27 – St Nicholas Street

The Street that Disappeared

St Nicholas Street, where I lived from 1948 to 1960. 

This horse shoe, let into the crossroads at the top of St Nicholas Street on Horseshoe Corner, was – either: thrown by the horse of John of Gaunt, as he rode in triumph, having been made Duke of Lancaster in 1362; – or: the sign of a horse fair. Catching the dual nature of Lancaster before the maritime trade from 1700 [Letter 25]: county town, with a statement castle, seat of the Duchy of Lancaster (rarely sat on – John of Gaunt, Shakespeare’s “time-honour’d Lancaster”, never came), with its Assizes at which all crown court cases for the county were tried; a local agricultural and market town benefiting from its location on a cattle- and horse-trading route south.

The name St Nicholas Street was first recorded in 1360, but probably dates from Pope Nicholas’ 1292 Indulgence relating to the saint’s feast day. The saint was a noted gift-giver, especially to children. A child-pope was elected on 6 December, and children ruled for the day. In the Netherlands he was Sinterklaas. Lancaster’s veneration is illustrated by the candle that was still burning for him in the parish church in 1564, years after Elizabethan law forbade such idolatry. 
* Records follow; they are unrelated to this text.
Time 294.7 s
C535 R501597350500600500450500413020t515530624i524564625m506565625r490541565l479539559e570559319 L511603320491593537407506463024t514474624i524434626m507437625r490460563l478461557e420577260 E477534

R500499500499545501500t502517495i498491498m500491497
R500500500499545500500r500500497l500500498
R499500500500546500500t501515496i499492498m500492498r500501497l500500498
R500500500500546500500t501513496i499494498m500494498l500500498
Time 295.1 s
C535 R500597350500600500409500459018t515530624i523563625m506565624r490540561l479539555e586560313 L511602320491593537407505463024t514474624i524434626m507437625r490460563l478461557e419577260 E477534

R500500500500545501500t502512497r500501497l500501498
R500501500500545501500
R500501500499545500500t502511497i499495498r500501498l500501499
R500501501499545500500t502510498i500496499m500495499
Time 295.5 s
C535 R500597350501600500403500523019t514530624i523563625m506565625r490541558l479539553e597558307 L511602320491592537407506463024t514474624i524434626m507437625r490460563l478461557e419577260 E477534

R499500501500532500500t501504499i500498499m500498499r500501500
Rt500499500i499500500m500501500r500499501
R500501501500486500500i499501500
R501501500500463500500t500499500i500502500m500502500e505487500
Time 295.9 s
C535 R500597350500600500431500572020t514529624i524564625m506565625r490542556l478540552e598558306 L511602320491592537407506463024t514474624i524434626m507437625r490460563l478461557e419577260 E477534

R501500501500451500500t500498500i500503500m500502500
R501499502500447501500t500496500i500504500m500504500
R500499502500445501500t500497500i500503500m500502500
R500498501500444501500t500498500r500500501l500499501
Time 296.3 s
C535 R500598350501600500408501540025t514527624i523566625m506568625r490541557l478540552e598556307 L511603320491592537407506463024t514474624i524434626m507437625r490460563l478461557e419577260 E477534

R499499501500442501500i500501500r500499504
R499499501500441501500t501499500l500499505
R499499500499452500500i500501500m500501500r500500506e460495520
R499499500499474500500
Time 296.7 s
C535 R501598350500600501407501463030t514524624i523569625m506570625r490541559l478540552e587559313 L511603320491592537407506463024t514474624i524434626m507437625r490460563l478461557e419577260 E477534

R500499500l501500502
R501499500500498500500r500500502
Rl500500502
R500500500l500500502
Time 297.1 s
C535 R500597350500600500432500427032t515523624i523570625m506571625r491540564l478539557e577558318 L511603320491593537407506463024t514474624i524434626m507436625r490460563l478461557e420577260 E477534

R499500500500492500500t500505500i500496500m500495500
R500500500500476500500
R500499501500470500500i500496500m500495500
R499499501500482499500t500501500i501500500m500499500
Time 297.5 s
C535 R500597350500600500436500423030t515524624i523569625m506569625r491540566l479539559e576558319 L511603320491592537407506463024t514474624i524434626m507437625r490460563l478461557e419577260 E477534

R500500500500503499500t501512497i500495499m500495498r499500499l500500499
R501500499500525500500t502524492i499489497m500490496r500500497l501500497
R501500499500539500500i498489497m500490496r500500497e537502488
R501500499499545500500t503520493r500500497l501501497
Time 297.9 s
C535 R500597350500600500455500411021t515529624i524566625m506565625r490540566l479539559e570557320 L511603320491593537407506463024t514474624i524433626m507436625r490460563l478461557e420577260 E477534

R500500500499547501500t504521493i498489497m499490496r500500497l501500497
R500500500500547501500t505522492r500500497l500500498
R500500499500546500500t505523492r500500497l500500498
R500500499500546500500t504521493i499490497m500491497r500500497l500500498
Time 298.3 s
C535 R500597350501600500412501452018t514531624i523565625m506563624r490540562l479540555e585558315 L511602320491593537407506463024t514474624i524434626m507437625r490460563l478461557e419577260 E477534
An ancient street, leading down from the crossroads on the Roman road to an ancient well, with a pump, a pond, and a stream leading down to the mill race, and a village-green-like area around it. (17 on Speed’s 1610 plan. Stone Well is 11.)

The majority of the town’s population – under 1500 – cultivated the open fields around, but barned their animals in the town: this would have been their watering place. And for the horses in the several stables in St Nicholas Street marked on a 1684 map. Illustrated grimly in 1643 when the royalist Lord Derby, having failed to take the castle, laid waste much of the town: ‘all burned: dwelling houses, corne, hay, cattell [meaning all domestic animals] in their stalls’. Parliament awarded £8000 in compensation. It was never paid.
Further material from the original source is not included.